No Business Entertainment may be offered which comprises conduct that is illegal under any applicable law or that would expose the Firm, an associate of the Firm or any recipient of the entertainment to any civil liability.

When Business Entertainment expenses are presented to the Chief Compliance Officer for review, the Chief Compliance Officer will review the following:

  · That all expenses are documented with a receipt.
  · That the entertainment and its venue were appropriate.
  · That entertainment provided to a group is documented as to the names of the persons in that group.

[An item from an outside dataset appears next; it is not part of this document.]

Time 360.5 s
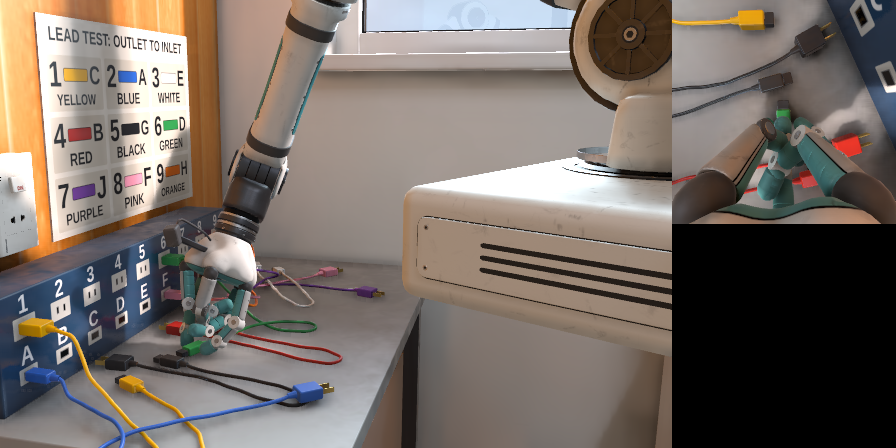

  · That any gift given incidental to business entertainment is recorded as such and is segregated from entertainment expense documentation. For example, purchasing a team tee shirt for $30.00 and presenting it to the recipient while attending a sporting event is considered a gift.
  · The business purpose for the entertainment.
 
Penalties for Violations of Waycross Partners, LLC’s Code of Ethics and Compliance Manual

If any person violates any provisions set forth in this Code of Ethics, the CCO shall impose such sanctions as he deems appropriate including, but not limited to, a letter of censure or termination of employment, censure, fines, freezing of one’s personal account or Securities in that account for a specified time frame.

A record of any violation of the Company’s Code of Ethics, and any action taken as a result of the violation, must be maintained in an easily accessible place for at least five years after the end of the fiscal year in which the violation occurs.